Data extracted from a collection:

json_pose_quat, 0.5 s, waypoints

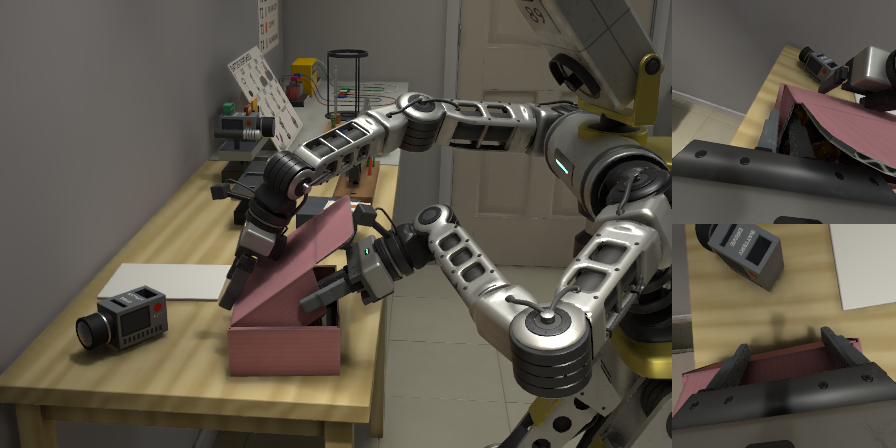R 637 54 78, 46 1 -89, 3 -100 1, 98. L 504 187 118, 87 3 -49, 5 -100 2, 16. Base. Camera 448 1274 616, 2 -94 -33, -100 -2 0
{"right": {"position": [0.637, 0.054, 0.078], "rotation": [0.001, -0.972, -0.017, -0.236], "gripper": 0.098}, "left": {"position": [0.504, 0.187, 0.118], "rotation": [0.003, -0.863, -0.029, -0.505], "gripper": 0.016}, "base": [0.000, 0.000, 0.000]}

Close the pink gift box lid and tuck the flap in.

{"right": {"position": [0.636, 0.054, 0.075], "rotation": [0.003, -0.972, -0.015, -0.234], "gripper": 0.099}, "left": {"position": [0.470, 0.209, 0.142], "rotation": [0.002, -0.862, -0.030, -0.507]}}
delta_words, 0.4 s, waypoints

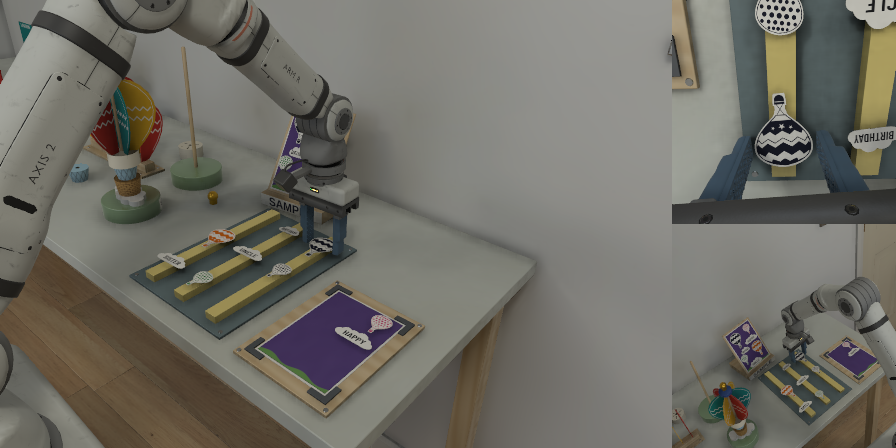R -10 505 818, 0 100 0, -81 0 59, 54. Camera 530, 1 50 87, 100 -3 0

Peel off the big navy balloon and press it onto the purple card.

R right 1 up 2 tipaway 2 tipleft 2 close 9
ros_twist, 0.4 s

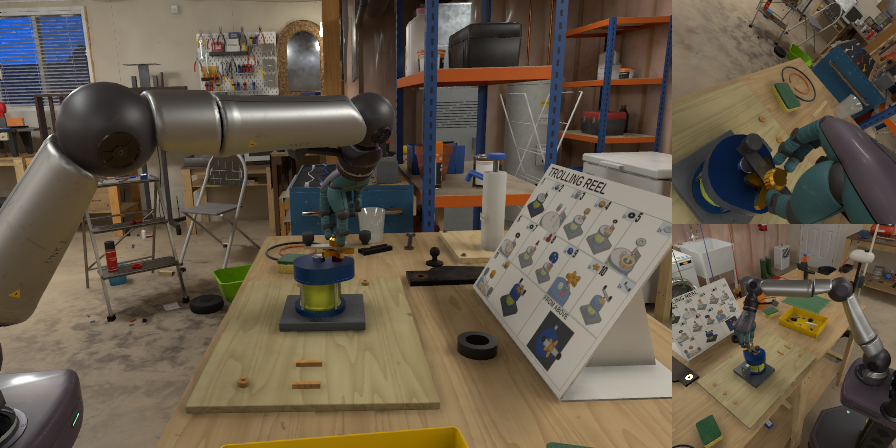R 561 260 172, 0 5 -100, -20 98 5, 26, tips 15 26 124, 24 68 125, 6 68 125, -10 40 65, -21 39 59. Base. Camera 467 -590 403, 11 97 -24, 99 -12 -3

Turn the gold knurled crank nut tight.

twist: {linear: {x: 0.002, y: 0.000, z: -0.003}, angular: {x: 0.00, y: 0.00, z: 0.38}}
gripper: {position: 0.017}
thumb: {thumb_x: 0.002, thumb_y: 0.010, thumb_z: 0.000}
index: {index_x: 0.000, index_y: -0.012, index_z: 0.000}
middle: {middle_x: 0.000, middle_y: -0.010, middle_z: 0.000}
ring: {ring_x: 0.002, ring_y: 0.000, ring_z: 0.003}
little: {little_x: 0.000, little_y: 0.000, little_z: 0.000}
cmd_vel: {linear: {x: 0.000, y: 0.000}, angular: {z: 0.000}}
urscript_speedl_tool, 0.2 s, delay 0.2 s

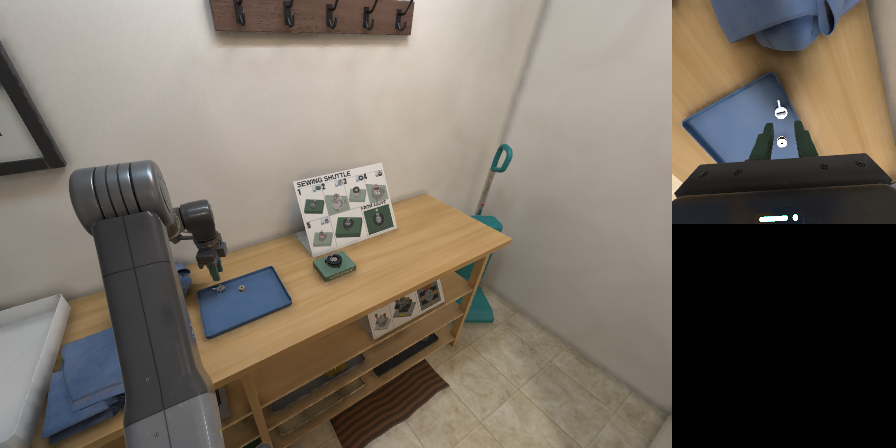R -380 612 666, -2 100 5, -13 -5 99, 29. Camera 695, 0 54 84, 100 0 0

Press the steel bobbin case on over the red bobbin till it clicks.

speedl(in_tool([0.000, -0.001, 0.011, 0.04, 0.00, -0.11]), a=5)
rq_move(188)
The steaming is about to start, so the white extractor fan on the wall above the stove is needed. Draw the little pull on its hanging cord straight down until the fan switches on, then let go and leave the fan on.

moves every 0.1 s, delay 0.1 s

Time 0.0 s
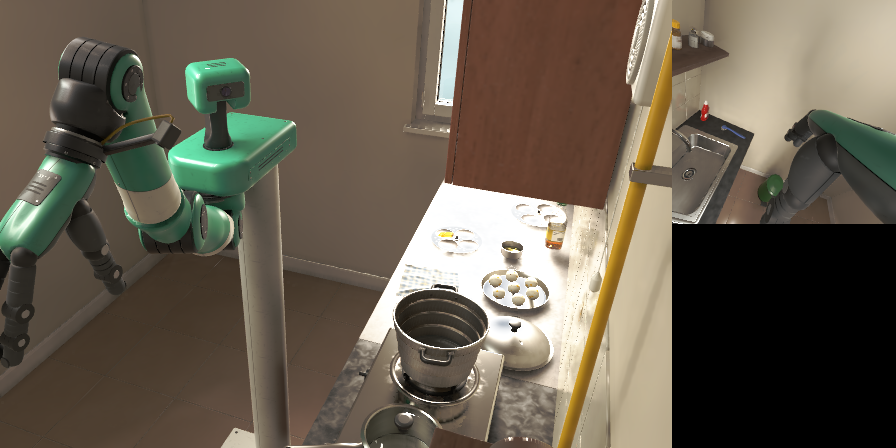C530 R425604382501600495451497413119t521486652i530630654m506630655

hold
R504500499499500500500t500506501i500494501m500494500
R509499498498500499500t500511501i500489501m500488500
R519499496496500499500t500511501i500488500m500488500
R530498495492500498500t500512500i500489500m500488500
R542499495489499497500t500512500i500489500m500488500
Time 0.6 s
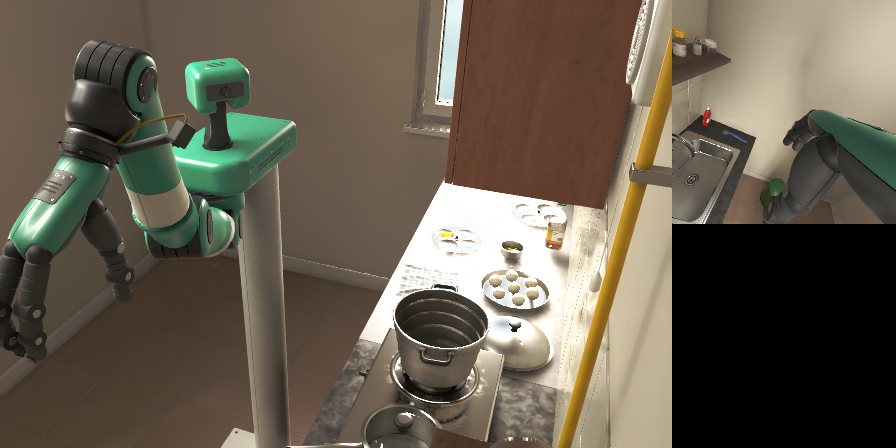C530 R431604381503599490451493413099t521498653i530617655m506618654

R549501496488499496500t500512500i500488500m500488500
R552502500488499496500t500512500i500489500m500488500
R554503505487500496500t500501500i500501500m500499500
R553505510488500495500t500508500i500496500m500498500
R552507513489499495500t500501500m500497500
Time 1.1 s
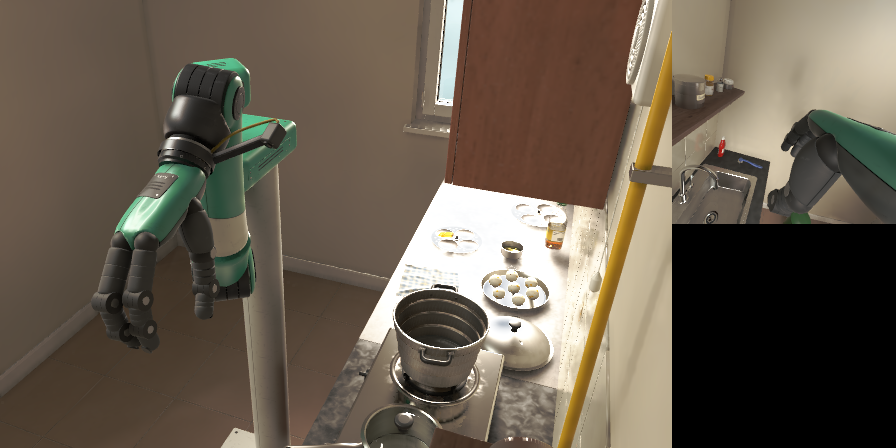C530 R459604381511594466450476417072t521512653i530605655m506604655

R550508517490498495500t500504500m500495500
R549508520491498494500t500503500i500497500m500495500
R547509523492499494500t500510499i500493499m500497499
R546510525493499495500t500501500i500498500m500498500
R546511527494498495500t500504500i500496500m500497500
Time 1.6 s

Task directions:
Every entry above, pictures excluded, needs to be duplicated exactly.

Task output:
json_pose_quat, 0.5 s, waypoints

R 637 54 78, 46 1 -89, 3 -100 1, 98. L 504 187 118, 87 3 -49, 5 -100 2, 16. Base. Camera 448 1274 616, 2 -94 -33, -100 -2 0
{"right": {"position": [0.637, 0.054, 0.078], "rotation": [0.001, -0.972, -0.017, -0.236], "gripper": 0.098}, "left": {"position": [0.504, 0.187, 0.118], "rotation": [0.003, -0.863, -0.029, -0.505], "gripper": 0.016}, "base": [0.000, 0.000, 0.000]}

Close the pink gift box lid and tuck the flap in.

{"right": {"position": [0.636, 0.054, 0.075], "rotation": [0.003, -0.972, -0.015, -0.234], "gripper": 0.099}, "left": {"position": [0.470, 0.209, 0.142], "rotation": [0.002, -0.862, -0.030, -0.507]}}
delta_words, 0.4 s, waypoints

R -10 505 818, 0 100 0, -81 0 59, 54. Camera 530, 1 50 87, 100 -3 0

Peel off the big navy balloon and press it onto the purple card.

R right 1 up 2 tipaway 2 tipleft 2 close 9
ros_twist, 0.4 s

R 561 260 172, 0 5 -100, -20 98 5, 26, tips 15 26 124, 24 68 125, 6 68 125, -10 40 65, -21 39 59. Base. Camera 467 -590 403, 11 97 -24, 99 -12 -3

Turn the gold knurled crank nut tight.

twist: {linear: {x: 0.002, y: 0.000, z: -0.003}, angular: {x: 0.00, y: 0.00, z: 0.38}}
gripper: {position: 0.017}
thumb: {thumb_x: 0.002, thumb_y: 0.010, thumb_z: 0.000}
index: {index_x: 0.000, index_y: -0.012, index_z: 0.000}
middle: {middle_x: 0.000, middle_y: -0.010, middle_z: 0.000}
ring: {ring_x: 0.002, ring_y: 0.000, ring_z: 0.003}
little: {little_x: 0.000, little_y: 0.000, little_z: 0.000}
cmd_vel: {linear: {x: 0.000, y: 0.000}, angular: {z: 0.000}}
urscript_speedl_tool, 0.2 s, delay 0.2 s

R -380 612 666, -2 100 5, -13 -5 99, 29. Camera 695, 0 54 84, 100 0 0

Press the steel bobbin case on over the red bobbin till it clicks.

speedl(in_tool([0.000, -0.001, 0.011, 0.04, 0.00, -0.11]), a=5)
rq_move(188)
The steaming is about to start, so the white extractor fan on the wall above the stove is needed. Draw the little pull on its hanging cord straight down until the fan switches on, then let go and leave the fan on.

moves every 0.1 s, delay 0.1 s

Time 0.0 s
C530 R425604382501600495451497413119t521486652i530630654m506630655

hold
R504500499499500500500t500506501i500494501m500494500
R509499498498500499500t500511501i500489501m500488500
R519499496496500499500t500511501i500488500m500488500
R530498495492500498500t500512500i500489500m500488500
R542499495489499497500t500512500i500489500m500488500
Time 0.6 s
C530 R431604381503599490451493413099t521498653i530617655m506618654

R549501496488499496500t500512500i500488500m500488500
R552502500488499496500t500512500i500489500m500488500
R554503505487500496500t500501500i500501500m500499500
R553505510488500495500t500508500i500496500m500498500
R552507513489499495500t500501500m500497500
Time 1.1 s
C530 R459604381511594466450476417072t521512653i530605655m506604655

R550508517490498495500t500504500m500495500
R549508520491498494500t500503500i500497500m500495500
R547509523492499494500t500510499i500493499m500497499
R546510525493499495500t500501500i500498500m500498500
R546511527494498495500t500504500i500496500m500497500
Time 1.6 s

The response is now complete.